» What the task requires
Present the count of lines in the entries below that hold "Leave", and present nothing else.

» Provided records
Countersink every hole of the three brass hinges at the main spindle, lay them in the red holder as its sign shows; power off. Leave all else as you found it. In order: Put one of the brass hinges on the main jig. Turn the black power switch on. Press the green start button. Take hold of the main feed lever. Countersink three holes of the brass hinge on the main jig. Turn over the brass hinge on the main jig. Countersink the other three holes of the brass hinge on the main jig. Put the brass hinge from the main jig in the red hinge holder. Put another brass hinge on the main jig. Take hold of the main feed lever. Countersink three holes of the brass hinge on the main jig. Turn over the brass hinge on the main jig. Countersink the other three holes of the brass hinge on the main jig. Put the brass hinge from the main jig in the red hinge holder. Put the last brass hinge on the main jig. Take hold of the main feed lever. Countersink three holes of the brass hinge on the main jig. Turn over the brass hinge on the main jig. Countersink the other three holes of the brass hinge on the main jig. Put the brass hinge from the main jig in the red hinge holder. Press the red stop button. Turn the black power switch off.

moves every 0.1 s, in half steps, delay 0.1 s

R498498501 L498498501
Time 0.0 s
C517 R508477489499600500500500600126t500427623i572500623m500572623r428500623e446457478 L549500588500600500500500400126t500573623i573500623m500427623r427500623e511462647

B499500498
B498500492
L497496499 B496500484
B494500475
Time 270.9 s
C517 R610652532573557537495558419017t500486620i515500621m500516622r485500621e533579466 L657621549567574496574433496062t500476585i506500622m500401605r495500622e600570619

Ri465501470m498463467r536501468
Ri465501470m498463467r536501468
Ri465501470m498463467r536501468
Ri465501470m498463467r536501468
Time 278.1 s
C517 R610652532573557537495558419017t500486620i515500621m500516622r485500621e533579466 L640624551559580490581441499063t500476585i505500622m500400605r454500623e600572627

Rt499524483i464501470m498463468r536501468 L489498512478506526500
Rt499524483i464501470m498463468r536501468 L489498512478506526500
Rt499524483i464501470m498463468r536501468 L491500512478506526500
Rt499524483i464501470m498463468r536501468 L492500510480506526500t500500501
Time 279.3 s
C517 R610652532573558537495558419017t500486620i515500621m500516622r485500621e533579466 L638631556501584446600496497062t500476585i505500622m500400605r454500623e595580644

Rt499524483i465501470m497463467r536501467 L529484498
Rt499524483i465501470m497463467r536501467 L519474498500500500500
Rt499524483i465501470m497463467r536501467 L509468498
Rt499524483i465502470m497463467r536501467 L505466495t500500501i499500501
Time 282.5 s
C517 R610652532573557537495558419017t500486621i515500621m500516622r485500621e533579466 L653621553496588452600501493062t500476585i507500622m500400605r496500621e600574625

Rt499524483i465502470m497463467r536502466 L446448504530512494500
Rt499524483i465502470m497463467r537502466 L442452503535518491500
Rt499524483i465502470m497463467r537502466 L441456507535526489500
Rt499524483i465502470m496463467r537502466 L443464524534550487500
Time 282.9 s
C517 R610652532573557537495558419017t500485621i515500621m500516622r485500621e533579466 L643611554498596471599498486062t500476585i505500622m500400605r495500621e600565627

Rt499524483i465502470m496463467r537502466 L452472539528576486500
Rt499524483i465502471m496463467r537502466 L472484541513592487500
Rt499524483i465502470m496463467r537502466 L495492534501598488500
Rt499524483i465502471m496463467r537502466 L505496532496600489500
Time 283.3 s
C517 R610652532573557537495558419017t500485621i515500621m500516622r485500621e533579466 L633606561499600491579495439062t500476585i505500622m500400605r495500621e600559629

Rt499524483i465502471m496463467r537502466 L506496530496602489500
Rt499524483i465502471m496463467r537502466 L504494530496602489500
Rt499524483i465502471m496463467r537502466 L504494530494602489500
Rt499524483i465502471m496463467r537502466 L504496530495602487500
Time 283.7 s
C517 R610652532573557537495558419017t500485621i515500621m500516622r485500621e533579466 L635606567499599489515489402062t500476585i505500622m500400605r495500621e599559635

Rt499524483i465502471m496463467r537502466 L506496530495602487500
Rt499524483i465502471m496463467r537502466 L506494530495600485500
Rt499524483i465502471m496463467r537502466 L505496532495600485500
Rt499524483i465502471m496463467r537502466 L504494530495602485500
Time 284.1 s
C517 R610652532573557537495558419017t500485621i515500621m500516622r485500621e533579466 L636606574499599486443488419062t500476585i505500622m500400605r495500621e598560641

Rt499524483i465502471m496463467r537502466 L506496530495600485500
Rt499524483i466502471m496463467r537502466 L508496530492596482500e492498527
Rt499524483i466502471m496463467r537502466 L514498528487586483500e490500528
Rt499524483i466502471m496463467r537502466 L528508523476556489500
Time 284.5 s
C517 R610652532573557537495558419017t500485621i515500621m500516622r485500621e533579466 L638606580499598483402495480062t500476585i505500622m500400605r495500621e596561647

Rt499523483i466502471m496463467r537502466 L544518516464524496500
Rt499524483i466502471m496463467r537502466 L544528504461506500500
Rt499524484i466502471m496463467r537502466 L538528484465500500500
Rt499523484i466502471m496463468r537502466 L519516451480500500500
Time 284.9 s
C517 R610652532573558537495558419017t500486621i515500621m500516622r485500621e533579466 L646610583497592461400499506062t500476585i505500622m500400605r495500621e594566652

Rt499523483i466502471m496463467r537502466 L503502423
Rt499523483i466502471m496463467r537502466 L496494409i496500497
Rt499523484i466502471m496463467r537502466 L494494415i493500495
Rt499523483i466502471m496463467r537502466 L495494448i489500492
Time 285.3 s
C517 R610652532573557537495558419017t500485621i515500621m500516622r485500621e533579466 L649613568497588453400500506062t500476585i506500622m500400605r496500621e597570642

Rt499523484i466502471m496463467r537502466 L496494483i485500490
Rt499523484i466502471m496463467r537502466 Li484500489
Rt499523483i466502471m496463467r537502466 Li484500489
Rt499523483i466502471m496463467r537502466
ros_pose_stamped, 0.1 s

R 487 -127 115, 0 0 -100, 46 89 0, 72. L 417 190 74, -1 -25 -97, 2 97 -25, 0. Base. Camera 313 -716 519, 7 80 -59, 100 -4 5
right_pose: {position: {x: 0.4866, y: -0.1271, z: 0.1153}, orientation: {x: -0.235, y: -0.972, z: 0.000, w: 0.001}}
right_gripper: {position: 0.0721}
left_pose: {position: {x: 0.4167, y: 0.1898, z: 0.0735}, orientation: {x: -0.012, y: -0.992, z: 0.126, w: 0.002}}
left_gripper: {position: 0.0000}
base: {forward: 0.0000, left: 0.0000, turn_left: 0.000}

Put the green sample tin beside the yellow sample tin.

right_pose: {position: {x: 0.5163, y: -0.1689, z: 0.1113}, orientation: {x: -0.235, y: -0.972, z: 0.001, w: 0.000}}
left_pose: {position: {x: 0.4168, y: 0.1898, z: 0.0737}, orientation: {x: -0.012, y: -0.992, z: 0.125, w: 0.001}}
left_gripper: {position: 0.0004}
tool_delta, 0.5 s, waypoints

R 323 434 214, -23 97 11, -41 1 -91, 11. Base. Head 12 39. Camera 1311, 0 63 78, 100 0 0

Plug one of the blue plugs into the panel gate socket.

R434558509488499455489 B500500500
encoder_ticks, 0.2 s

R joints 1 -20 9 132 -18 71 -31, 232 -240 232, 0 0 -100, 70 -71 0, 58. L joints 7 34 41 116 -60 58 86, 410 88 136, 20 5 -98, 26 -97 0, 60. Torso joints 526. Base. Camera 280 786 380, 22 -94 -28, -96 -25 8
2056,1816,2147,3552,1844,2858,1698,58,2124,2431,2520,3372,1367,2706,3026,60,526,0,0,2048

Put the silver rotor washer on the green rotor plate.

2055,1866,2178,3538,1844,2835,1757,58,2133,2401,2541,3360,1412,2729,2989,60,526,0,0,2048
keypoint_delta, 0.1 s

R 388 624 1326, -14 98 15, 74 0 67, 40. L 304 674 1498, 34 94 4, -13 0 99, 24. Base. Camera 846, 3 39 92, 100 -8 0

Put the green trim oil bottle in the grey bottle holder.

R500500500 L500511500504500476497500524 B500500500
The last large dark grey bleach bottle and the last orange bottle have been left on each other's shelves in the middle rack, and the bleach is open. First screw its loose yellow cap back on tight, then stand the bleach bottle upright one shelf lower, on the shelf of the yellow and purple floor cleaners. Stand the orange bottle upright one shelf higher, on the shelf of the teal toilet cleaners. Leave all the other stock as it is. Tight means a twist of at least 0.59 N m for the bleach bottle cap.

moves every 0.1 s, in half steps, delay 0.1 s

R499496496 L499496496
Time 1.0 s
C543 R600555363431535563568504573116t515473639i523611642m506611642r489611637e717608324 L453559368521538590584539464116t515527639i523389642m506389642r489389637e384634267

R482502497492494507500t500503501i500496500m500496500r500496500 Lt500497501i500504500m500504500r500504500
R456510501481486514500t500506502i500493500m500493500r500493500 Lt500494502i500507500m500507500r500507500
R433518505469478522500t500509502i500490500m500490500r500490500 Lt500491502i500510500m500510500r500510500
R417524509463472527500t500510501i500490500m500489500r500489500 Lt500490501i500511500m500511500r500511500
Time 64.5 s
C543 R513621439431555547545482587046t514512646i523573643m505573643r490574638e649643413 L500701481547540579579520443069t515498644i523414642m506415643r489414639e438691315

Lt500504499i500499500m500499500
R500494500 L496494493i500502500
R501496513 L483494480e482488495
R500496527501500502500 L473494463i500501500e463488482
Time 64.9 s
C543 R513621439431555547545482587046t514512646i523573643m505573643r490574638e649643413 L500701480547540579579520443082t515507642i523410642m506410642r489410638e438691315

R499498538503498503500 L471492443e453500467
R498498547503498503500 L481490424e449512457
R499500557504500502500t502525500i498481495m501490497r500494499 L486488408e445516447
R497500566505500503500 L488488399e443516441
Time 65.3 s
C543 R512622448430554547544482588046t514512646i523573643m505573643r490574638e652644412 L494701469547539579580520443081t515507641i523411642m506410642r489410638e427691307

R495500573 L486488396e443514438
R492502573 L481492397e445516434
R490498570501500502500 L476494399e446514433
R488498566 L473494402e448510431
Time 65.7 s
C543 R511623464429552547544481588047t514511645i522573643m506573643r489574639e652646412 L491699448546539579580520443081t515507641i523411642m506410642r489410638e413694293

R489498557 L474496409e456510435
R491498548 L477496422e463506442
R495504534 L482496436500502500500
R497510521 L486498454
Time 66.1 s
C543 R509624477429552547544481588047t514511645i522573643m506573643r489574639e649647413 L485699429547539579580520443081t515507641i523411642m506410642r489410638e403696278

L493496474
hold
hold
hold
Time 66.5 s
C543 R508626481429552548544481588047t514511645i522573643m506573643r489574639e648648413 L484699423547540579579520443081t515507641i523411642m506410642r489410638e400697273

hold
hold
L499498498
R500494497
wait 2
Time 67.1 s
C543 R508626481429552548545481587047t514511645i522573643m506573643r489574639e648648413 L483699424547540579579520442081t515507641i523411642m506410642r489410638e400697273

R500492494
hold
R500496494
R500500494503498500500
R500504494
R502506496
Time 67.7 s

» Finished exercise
2